Before the D-Day invasion of Northern France in June of 1944, the Gliders were relocated to the English staging areas by way of cargo ship or towed behind bombers. During the summer of 1943, the first CG-4A made the journey towed by an American bomber while also being loaded with critical war supplies: vaccines, radios, and aircraft and engine parts. Soon, the first twenty-five gliders were in British service where they were designated as "Hadrian Mk I" and a revised-equipment model became the "Hadrian Mk II". The Hadrian name stemmed from the Roman Emperor and, as the gliders were lined up on the English tarmac, wingtip-to-wingtip, they resembled "Hadrian's Wall" - the classic 80-mile long defensive wall built across Britain to separate the "civilized" Romans from the neighboring barbarian tribes to the north.
The Glider Hazard
Back in 1942, the U.S. Army awarded extra pay of $50.00 per month to paratroopers for the inherent work hazards involved.
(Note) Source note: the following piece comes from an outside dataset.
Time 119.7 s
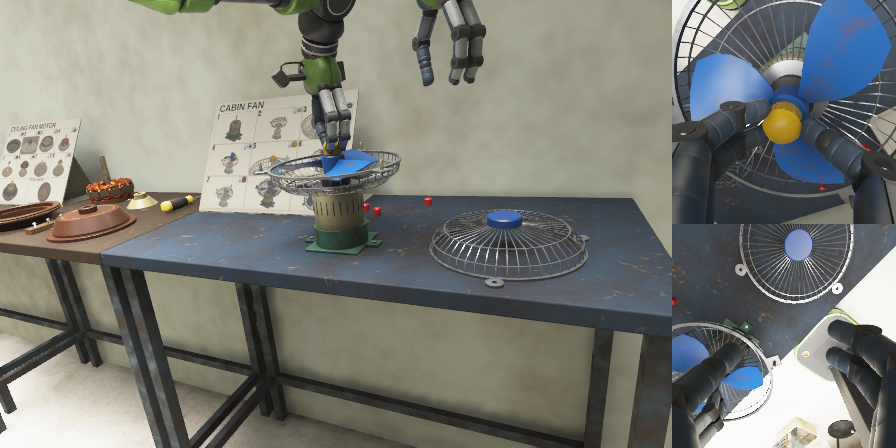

However, glider infantry did not receive this bonus because their powerless crash landings were seen not regarded as equally dangerous as jumping out of a plane (with two parachutes no less). Glider-borne infantry, therefore, quickly developed nicknames for their wooded planes like "flying coffins", "tow target" and "silent wings". Veterans of glider flights said they were not silent at all but much louder than hell due to the glider's construction materials - simply canvas over wood - that provided next to no insulation from the roar of the tow plane's engines ahead and wind noise when traveling at 120+ mph. Couple to that was the sound of exploding enemy ground-based FlaK fire around the fuselage. The inside of the glider lacked creature comforts for the troops who sat on simple wood benches. Air pockets generated during 110- to 130-mph winds created heavy turbulence, forcing the glider to drop and rise without notice. Once near the Landing Zone (LZ), the glider would cut itself loose from the tow aircraft and immediately begin to lose altitude. The typical action then involved turning around the LZ in descent until the crash landing shook all occupants to the core. At times, the fixed undercarriage would break through the fuselage floor - such was the force of these landings - and could result in severe injuries to occupants.
Lessons Learned Over Sicily
The first operation involving a CG-4A was during the Allied invasion of Sicily in July of 1943 - "Operation Husky" - when during Operation Ladbrooke 144 of the gliders, loaded with British troops, were towed toward the their LZs near Syracuse, Sicily on July 9th. Over sixty gliders were released too early under orders from their American and British tow aircraft and this resulting in the gliders crashing into the sea resulting in 252 drowning deaths. The after-action report found the incident was not attributable to the design of the glider but a premature decision by commanders to cut the tow lines - the gliders being at the mercy of such actions.